When Carl Icahn set out to clean up Xerox, he did it to bring greater value to the company by aligning it with the realities of the market. Carl said he saw Xerox heading in the direction of Kodak, and he intended to change that direction.
Xerox had many out-of-control expenses, and Xerox was not addressing an overlapping and saturated distribution. Carl questioned the fact that GIS (global imaging systems) were not focused on the Xerox brand.
These GIS dealers, which Xerox owns, were selling competitive brands. He also questioned why Xerox-owned companies were still operating with their independent names over capitalizing on Xerox's name recognition. I agree with Carl on that. Why acquire distribution and keep it independently branded? I think its insecurity or a lack of confidence in the acquiring brand by the acquired.
Dealer roll-ups: listen to Carl, unite the brand, and rein in the cost.
We still see today's roll-ups using the GIS model. It seems that there is still a fear of what consolidation means to the end-users. Do these roll-ups really believe that customers would leave if the dealer changed its name? Do dealers think they are fooling the customer? I think this strategy does not align with the end-user's reality and destroys the entity's chances of national recognition.
It's not 1990 so, why are the acquisition strategies still being built on a 1990's model?
Organizational unity creates esprit de corps; this unity becomes clouded by individualism. Roll-ups should be proud and praise their integration. I believe if you intend to be a national organization, then be national in name, products, services, and core values.
"It is more important to bring together what is separate, over attempting an appearance of togetherness while remaining separate."
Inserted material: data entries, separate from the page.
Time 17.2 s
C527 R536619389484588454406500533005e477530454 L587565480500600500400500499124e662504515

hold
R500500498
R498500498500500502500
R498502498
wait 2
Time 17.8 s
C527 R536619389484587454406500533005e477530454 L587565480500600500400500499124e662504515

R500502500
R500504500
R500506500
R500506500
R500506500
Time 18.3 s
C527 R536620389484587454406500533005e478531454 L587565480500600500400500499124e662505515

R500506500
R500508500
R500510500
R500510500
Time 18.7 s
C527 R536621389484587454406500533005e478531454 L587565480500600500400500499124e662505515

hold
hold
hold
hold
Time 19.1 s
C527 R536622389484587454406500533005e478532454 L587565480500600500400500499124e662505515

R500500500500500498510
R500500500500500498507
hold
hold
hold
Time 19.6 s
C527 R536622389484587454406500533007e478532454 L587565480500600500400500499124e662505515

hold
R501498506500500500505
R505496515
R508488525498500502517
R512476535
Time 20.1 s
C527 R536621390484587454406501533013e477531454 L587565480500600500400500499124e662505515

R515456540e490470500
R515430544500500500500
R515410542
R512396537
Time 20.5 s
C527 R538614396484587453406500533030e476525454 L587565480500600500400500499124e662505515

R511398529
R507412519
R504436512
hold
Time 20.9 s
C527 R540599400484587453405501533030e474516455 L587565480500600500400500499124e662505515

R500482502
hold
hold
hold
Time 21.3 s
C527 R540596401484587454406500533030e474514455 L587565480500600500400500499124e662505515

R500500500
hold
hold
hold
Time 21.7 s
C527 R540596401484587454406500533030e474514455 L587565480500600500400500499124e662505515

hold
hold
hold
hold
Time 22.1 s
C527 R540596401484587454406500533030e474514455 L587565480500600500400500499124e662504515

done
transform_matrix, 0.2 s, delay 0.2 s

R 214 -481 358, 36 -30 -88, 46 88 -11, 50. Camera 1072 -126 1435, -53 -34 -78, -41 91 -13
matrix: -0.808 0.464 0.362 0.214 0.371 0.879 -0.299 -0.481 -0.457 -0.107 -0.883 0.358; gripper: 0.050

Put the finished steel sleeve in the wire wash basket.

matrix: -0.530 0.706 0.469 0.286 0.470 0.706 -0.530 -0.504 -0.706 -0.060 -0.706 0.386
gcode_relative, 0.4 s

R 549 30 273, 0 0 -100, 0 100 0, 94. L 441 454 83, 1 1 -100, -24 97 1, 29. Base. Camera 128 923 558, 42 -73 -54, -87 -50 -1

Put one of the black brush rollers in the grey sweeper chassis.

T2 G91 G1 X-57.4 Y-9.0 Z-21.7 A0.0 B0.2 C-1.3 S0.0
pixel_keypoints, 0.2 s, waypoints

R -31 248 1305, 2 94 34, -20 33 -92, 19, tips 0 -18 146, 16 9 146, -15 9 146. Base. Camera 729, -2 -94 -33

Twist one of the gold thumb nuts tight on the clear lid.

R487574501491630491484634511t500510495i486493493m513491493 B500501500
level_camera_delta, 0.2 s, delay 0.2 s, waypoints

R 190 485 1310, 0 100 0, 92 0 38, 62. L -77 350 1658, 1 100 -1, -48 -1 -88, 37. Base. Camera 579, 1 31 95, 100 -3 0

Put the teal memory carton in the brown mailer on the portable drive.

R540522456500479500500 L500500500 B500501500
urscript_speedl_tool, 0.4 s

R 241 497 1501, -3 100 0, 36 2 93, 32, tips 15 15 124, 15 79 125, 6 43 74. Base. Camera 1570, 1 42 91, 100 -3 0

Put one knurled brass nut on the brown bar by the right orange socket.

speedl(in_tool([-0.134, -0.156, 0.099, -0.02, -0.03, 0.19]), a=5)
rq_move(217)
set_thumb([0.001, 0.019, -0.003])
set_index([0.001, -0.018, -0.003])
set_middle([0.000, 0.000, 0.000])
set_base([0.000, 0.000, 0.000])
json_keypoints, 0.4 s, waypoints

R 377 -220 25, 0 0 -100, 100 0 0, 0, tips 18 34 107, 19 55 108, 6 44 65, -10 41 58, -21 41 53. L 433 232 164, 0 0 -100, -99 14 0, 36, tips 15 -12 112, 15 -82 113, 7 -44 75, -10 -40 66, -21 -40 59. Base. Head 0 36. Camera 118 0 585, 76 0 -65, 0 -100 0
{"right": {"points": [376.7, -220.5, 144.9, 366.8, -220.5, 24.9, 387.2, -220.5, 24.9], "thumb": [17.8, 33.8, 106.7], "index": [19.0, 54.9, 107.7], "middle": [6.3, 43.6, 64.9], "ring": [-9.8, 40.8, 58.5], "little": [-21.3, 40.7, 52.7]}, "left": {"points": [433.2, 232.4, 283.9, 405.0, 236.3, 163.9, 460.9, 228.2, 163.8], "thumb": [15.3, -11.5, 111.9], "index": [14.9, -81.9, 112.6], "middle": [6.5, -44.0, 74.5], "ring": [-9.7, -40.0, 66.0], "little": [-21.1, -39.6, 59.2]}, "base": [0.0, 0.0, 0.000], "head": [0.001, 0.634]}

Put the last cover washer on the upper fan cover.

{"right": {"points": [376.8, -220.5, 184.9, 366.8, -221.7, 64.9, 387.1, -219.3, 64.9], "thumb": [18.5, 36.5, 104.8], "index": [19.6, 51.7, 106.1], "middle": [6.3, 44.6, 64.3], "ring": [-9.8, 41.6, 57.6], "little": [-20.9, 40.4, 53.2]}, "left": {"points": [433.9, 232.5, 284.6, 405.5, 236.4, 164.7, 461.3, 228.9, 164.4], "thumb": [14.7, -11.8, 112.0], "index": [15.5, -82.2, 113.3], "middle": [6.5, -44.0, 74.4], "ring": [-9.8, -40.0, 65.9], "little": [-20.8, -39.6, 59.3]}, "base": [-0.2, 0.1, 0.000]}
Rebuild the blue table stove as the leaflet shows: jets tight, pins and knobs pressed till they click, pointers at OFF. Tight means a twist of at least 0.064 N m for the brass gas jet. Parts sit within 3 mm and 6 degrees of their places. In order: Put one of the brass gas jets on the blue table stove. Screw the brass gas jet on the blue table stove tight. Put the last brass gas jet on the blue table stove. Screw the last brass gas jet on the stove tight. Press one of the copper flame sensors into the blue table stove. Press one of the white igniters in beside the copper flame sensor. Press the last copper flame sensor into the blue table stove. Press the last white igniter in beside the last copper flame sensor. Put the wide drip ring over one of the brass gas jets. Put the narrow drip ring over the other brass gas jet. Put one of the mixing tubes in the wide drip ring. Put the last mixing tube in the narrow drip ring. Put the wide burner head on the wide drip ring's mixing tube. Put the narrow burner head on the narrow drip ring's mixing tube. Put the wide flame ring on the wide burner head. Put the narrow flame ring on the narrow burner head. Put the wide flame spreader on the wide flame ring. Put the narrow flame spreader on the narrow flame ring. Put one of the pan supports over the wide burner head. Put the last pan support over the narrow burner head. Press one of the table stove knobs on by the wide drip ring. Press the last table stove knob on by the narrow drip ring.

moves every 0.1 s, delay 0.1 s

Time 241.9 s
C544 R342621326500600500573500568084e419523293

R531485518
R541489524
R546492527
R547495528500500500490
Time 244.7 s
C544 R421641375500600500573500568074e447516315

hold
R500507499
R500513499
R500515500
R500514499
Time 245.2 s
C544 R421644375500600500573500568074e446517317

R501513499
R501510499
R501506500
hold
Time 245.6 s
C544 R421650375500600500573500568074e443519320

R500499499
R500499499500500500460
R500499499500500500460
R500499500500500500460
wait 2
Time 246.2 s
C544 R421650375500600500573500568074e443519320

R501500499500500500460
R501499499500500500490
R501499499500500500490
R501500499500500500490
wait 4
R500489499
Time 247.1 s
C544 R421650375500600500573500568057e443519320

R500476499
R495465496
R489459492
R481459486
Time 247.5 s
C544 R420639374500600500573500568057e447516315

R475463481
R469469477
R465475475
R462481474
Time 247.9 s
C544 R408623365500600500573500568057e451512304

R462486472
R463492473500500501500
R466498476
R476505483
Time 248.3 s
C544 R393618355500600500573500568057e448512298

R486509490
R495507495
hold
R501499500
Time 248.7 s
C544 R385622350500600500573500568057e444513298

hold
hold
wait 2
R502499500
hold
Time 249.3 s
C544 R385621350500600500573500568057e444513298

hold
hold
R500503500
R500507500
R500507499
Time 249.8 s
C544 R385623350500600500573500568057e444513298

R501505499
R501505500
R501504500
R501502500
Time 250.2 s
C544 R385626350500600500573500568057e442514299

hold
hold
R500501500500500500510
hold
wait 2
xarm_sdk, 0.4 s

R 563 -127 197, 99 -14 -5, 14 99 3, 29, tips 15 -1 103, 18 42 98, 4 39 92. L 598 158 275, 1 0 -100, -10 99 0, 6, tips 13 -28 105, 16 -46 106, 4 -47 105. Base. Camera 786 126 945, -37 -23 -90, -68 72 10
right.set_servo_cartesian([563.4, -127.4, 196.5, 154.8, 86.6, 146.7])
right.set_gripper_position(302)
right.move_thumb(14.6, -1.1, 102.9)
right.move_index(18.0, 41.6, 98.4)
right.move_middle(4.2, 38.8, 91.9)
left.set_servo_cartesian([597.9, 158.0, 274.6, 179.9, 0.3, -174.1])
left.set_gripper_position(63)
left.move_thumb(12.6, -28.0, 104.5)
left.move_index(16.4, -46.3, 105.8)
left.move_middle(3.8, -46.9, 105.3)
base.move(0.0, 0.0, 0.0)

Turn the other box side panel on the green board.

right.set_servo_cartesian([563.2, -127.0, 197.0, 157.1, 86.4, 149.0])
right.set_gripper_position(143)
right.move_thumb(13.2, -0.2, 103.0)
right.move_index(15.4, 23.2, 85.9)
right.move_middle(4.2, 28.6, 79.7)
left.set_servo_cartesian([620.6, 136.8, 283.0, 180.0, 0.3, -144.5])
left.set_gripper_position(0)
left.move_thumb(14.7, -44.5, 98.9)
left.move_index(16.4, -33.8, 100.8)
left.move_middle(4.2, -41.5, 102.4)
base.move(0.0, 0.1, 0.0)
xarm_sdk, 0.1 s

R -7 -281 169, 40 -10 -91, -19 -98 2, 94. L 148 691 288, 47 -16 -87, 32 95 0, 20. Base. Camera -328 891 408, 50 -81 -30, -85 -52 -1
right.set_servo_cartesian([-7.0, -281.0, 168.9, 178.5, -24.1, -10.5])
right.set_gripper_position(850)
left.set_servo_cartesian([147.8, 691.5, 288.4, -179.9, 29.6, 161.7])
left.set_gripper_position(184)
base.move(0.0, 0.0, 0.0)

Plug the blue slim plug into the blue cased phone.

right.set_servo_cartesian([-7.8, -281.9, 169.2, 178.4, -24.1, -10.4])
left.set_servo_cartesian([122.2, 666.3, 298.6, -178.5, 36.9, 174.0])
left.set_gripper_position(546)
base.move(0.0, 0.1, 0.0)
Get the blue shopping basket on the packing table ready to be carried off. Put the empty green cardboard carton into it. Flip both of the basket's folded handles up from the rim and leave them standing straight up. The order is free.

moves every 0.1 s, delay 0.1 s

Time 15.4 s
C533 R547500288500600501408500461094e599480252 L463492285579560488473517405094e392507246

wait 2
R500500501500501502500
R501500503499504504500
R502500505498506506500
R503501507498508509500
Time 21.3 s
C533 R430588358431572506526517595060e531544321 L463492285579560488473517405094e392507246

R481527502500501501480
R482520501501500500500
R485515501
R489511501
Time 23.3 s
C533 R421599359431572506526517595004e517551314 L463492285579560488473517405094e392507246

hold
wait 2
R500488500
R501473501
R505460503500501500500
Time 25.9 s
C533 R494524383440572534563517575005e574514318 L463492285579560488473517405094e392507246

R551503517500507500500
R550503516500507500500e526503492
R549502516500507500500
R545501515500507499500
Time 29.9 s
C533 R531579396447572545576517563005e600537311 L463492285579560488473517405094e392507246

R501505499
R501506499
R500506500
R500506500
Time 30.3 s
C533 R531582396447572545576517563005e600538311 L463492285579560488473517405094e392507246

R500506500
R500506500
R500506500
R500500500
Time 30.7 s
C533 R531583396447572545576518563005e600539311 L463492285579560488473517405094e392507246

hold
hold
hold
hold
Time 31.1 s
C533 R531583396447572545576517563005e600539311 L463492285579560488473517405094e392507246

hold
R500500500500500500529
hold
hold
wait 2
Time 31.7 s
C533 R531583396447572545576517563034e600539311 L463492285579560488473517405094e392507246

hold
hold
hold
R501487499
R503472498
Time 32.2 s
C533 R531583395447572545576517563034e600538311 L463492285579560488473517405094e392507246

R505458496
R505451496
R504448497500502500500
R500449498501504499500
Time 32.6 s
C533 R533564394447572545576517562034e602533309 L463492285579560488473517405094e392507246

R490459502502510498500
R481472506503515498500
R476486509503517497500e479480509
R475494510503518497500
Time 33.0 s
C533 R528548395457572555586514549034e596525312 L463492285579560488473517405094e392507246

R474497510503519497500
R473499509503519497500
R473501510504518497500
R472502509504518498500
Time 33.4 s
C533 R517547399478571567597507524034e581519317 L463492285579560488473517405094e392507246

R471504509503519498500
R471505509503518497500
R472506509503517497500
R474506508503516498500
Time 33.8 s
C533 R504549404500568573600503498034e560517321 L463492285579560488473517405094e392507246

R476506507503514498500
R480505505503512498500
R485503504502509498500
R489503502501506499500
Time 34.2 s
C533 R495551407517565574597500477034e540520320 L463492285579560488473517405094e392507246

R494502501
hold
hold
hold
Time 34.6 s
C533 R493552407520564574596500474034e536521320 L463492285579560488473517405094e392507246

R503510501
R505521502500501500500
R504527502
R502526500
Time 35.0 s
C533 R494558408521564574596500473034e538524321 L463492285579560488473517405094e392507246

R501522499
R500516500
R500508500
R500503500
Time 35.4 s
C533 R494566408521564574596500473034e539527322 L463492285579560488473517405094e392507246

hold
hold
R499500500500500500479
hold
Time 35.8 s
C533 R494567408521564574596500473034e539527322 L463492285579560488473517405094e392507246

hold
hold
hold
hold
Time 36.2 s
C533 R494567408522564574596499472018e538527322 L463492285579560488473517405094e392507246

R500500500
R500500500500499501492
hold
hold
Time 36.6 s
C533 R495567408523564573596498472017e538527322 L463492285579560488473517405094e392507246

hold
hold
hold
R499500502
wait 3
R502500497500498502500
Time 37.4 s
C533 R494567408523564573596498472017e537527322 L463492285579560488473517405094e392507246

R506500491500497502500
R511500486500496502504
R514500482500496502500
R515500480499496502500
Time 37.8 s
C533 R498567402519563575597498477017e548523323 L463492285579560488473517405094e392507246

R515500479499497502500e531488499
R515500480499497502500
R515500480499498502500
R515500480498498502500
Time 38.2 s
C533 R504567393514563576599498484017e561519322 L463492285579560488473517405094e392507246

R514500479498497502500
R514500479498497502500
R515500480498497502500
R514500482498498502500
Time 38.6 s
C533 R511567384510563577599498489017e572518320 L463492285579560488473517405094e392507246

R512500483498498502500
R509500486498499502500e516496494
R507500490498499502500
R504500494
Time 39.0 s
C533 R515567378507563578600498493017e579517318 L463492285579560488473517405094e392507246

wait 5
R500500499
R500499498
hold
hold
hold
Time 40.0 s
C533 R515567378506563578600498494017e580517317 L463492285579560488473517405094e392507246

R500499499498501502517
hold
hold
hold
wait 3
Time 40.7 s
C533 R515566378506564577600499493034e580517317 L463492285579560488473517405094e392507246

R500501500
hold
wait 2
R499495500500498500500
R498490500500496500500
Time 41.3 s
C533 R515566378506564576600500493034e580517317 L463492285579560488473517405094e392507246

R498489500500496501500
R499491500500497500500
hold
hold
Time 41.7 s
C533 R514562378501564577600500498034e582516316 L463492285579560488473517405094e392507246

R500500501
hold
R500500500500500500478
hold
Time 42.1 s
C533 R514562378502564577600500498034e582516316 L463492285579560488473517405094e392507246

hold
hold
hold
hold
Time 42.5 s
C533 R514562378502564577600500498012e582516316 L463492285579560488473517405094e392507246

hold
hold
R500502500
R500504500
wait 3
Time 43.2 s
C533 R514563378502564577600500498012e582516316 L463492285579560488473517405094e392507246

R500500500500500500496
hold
Unity and brand recognition in the imaging channel is quickly becoming a must as the fast approaching pull economy invades the channel's deliverable. E-commerce will play a significant role in the future of the channel. Those of you who understand Google should quickly realize the value in this paragraph and the next.
A national company united on a customer-centric deliverable is so much more effective than a national company made up of independent organizations all working as they did in the past. It will be much easier to find your company in the digital world when its name is widely used. If you intend to sell nationally, you better be recognized nationally. I suggest all roll-ups take the parent's name and do it quickly. Because some in the channel will in fact sell nationally.
Enough is enough, let's move forward
Quite simply, Xerox needed someone to say "enough". Carl Icahn said it. Who in your organization will say "enough is enough"?
All dealers' manufacturers and those who provide services to the channel's ecosystem must rein in and align cost. The inefficient ways of servicing and selling must not be ignored any longer.
Xerox/HP will bring a whole new game to the field which many still see as an unchangeable game.
Those who cannot muster the fortitude to make the needed sacrifices should move to the side lines. The imaging channel will face many challenges as the market continues declining. However, the industry can reinvent itself and thrive if they stop trying to save yesterday's relevance.
Now is the time to understand the value in replacing oversold A3s with A4s. Now is the time to understand e-commerce and implement it. Now is the time to imagine future possibilities over remembering past successes.
Print equipment and its services business model is going to modify. Hopefully, this new era of consolidation and cost cutting brings a fresh perspective and a much-needed reality check.
It will be interesting to see how the deal pans out, but one thing is adamantly clear: two of the major players in the space just slapped status quo in the face. It's the time now for the rest of the industry's actors to do the same.